Key support: $80,000 (psychological level and important buying zone, below which may accelerate the decline)
Key resistance: $87,500 (2026 annual opening price, now turned into strong resistance)
In-depth analysis
Technical: Seriously oversold, rebound demand accumulates
Looking at technical indicators, BTC is in a rare multi-time frame oversold state:
The MACD indicator is negative on all timeframes, indicating that the bear market momentum remains strong. The price has fallen below the lower Bollinger Band ($83,112), well below the 20-day simple moving average ($90,699) and the exponential moving average ($89,097), indicating an established short-term downtrend.
Downside inducement: multiple bearish superpositions
This deep pullback from $89,000 to $82,000 is mainly driven by:
On-chain data: institutions are quietly accumulating funds
Despite the sharp price drop, on-chain data shows positive signs: a net outflow of 28,215 BTC from exchanges on January 29, indicating that institutional investors may be accumulating at low levels rather than panic selling. This “price falls, chips out” divergence pattern usually indicates the formation of a bottom.

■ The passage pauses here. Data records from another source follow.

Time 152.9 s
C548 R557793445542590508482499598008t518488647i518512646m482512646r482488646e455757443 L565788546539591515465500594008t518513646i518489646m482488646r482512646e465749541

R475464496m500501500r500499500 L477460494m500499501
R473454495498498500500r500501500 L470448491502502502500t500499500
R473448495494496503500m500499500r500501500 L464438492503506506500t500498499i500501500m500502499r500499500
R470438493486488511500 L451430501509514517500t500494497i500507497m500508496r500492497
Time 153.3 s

Derivatives Market: Bulls are in a tragic liquidation
Derivatives data shows that the total liquidation in 24 hours reached $826 million, of which 97% ($805 million) was liquidated by longs and only 3% ($21.55 million) by shorts. Open interest remains as high as $117.1 billion, indicating that market leverage remains high and there is a risk of further liquidation.

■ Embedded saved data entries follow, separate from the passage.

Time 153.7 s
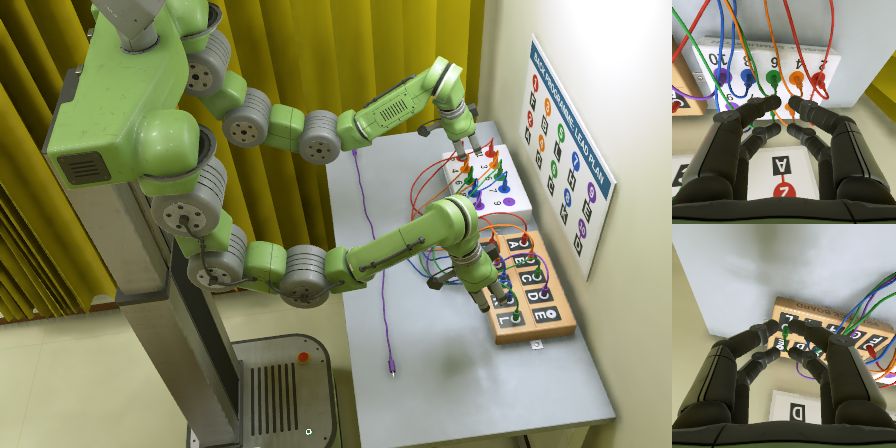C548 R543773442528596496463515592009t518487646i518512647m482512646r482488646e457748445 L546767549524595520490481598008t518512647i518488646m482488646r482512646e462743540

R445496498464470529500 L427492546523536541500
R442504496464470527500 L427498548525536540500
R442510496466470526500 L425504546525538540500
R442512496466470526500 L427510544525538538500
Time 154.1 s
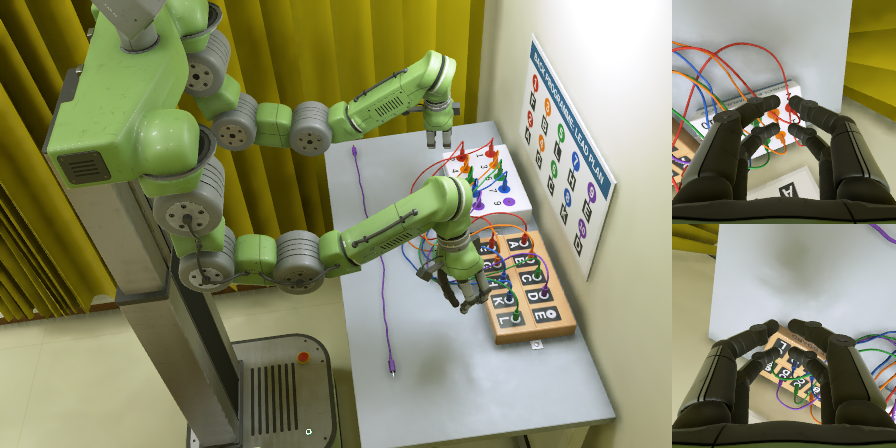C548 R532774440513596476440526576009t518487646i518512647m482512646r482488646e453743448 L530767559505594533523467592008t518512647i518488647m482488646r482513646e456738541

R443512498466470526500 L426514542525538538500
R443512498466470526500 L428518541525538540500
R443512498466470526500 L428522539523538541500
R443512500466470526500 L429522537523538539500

Trading Strategy Recommendations
Short-term traders: You can try long positions in the range of $80,000-$81,000, target $84,000-$85,000, and strictly set a stop loss of $79,500 Mid-line investors: Wait for a clearer bottom signal and watch for a breakout of the $87,500 resistance level Risk warning: A break below the $80,000 key support could lead to a drop to the $77,000-$78,000 area
Today’s focus points
The market is currently in a state of extreme panic, but the technical side is seriously oversold and the on-chain data shows signs of accumulation, so the probability of a short-term rebound is high. However, before the macro environment turns, any rebound may face a lot of resistance.